North Carolina enacts new controversial rights law

Alayna Glover, Reporter

On March 23, North Carolina’s governor signed a bill that prevented cities from allowing transgender people to use public bathrooms as well as locker rooms assigned with the gender they identify as, along with restricting cities from passing nondiscrimination laws.

This new law took effect before the city of Charlotte could pass its own law allowing transgender individuals to use public restrooms that correspond with their chosen gender. However, the state law was not passed without argument. Two transgender men, a lesbian, the American Civil Liberties Union of North Carolina (ACLU), and Equality North Carolina sued Governor McCory, Attorney General Roy Cooper III, and W. Louis Bissette Jr., the chairman of the Board of Governors of the University of North Carolina and want a judge to declare the state law unconstitutional and a violation of federal laws banning sex discrimination.

In the state House of Representatives, about a third of the Democrats voted for the law along with the Republicans, but in the state Senate, all 11 Democrats walked out of the chamber in protest, leaving the 32 Republicans.

Supporters of the new law state that allowing transgender individuals to use the restroom of their choice would give easy access to potential predators to enter, claiming they were transgender. Opponents of the new state law say that other places that passed the transgender law have not had those problems.
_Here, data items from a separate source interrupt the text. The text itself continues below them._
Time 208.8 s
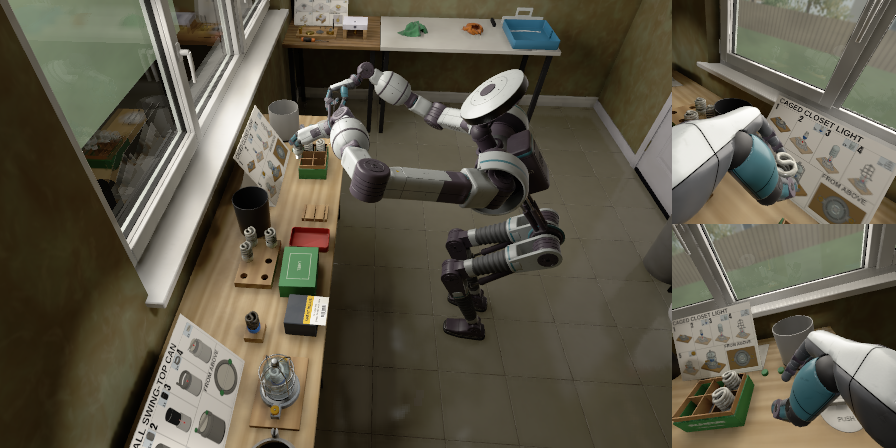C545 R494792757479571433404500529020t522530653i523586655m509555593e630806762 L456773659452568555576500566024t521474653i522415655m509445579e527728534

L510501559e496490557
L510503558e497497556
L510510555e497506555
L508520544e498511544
“One of the biggest issues was about privacy,” Tim Moore, North Carolina House Speaker, said. “The way the ordinance was written by City Council in Charlotte, it would have allowed a man to go into a bathroom, locker or any changing facility, where women are — even if he was a man. We were concerned. Obviously there is the security risk of a sexual predator, but there is the issue of privacy.”

Before the North Carolina law was passed, Carcano, a 27 year old transgender man, and Gilmore, a 52 year old lesbian woman, used men’s restrooms and locker rooms on public campuses without any problems. Gilmore and her spouse traveled the state and checked into public accommodations as a lesbian couple without fear of discrimination. Now, Carcano and Gilmore worry potential violence and bullying will cause substantial harm to their mental health and well-being.

The lawsuit reads how lawmakers made no attempt to cloak their actions in a veneer of neutrality, but instead openly and virulently attacking transgender people, who were falsely portrayed as predatory and dangerous to others.

Governor McCory defended the new state law by saying Charlotte’s ordinance on bathrooms was a “radical breach of trust” and the new North Carolina law would “stop this breach of basic privacy and etiquette,” and “the basic expectation of privacy in the most personal of settings, a restroom or locker room”.

However, the groups further pressed that lawmakers introduced and passed the law in a “process rife with procedural irregularities,” and did not cloak the discriminatory focus.

Attorneys for the challengers said that while they are not overly optimistic that it will happen, they hope to persuade the General Assembly to overturn the law when they return later March or early April for the beginning of the legislative session.

“The rhetoric on display last week by some members of our legislature showed just how transparent their anti-LGBT motives were,” said Chris Sgro, executive director of Equality NC. “Not only did they keep the bill language secret until the morning it was introduced but it only took 12 hours to pass and sign into law a bill with terrible consequences for thousands of North Carolinians. … Now is the time to be on the right side of history, because together we will show the politicians that North Carolina refuses to be a leader in bigotry.”